Taxation Information – Know the Basics

Taxation is a very complex issue, Revenue has produced a guide called A Revenue Guide to Rental Income which can be viewed here

Is rental income liable to tax?

Residential property investment is a business, and like any business is liable to taxes. As a landlord you must file a tax return even if you only have one property and make a loss. Many landlords make a loss but still end up paying tax due to the penal way rental income is treated for tax purposes.

How is the tax on rental income calculated?

Rental Income is taxable under the Irish tax system. For most cases of rental income, the amount taxable can be calculated as follows:

Gross Rental Income less Allowable Expense less Capital Allowances = Taxable Rental Income.

What expenses can I offset against tax?

Allowable Expenses

Certain expenses incurred may be used to reduce the income tax liability on rental income, these include:

  • Qualifying mortgage interest (currently 80%)
  • Management fees
  • Advertising expenses
  • Estate agent fees
  • Insurance premiums
  • RTB tenancy registration fee
  • Legal fees for drawing up leases
  • Mortgage protection policy premium
  • Accountants fees for preparing rental accounts
  • Refuse and other service charges – if paid by the landlord
  • Cost of repairs and maintenance – this covers repairs and general maintenance of a property, however it is not possible to claim for your own time, for example, cutting the grass
  • Wear and Tear

What expenses cannot be claimed for?

  • Pre-letting expenses i.e. expenses incurred prior to the date on which the premises was first let apart from auctioneers letting fees, advertising fees and legal expenses incurred on first lettings.
  • Post letting expenses i.e. expenses incurred after the period of the last letting are not allowable
  • Expenses incurred in the letting of premises on an uneconomic basis are not deductible.

Expenses incurred in the period between lettings are deductible provided the landlord was not in occupation of the premises during the period and a new lease is granted.

Source: Revenue

How is tax on rental income paid?

Profit on rent is taxed on an actual tax year basis. Individuals taxed under the PAYE system who have rental profits must make a tax return under the Self Assessment system. Your accountant can complete this tax return for you.

What records must be kept for tax purposes?

You must keep full and accurate records of your lettings from the start.
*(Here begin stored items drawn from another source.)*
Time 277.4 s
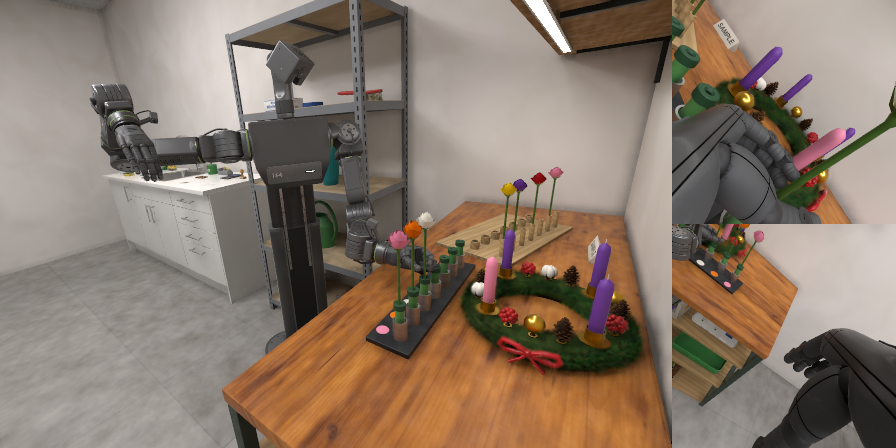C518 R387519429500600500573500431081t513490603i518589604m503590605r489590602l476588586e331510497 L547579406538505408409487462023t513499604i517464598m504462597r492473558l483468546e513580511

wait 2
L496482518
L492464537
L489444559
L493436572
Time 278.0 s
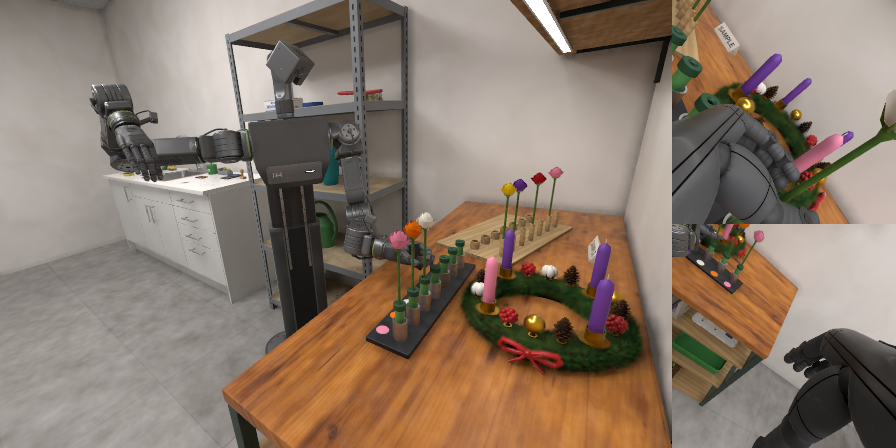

You need to do this whether you send in a simple summary of your profit/ loss, prepare the accounts yourself or have an accountant do it for you. All supporting records such as invoices, bank statements, cheque stubs, receipts etc should be retained. You must keep your records for six years unless your revenue office advises you otherwise.

Source: revenue

When must the tax return be made?

The return must be made by October 31st of the following year. For example a tax return for rent received in 2016 must be made by 31st October 2017

How can I reduce my costs?

Residential property investment is a business activity and like any business, costs should be tightly controlled and reduced where possible. A landlord can cut costs and improve the financial return on his investment by focusing on the following:

  • Maintenance
  • Get the best mortgage deal
  • Insurance
  • Avoid rental voids

Review your mortgage and insurance costs at least once a year to ensure you are getting the best available rates.

How are non resident landlords taxed?

On receipt of the annual tax return, profit from rent i.e. rent received less allowable expenses will be assessed. The landlord is entitled to claim relief for expense, which are usually allowed in arriving at the rental profit. The landlord is also entitled to a credit for the tax deducted by the tenant. Form R185 should be submitted by the landlord with the tax return to obtain credit for the tax retained.

What is the rate of capital gains tax?

Profits from the sale of an investment property are liable to capital gains tax at a rate of 33%. The chargeable gain is calculated by deducting any allowable expenditure form the amount realised on the disposal (sale).

The allowable expenditure may include:

  • The cost of acquisition of the property and any costs of acquisition such as solicitors / auctioneers fees
  • Any costs incurred in improving the value of the property
  • Any costs of disposal such as solicitors / auctioneers fees

Expenditure on the costs of acquisition and improvement may be adjusted to take account of inflation. Where a disposal is made on or after 1st Jan 2003, the indexation relief will only apply for the period of ownership of the asset up to 31st Dec 2002. No relief is due if the period of ownership is less than 12 months.

Consult your accountant for more details.


If landlords and tenants are to have reasonable rents, good quality property, and an adequate supply, the Government need to sort out the tax treatment of the private rental sector to encourage more investment in it. Approximately 20% of all housing is in the rental market.

Please lobby your public representatives (TDs, Senators and Councillors) for fair treatment.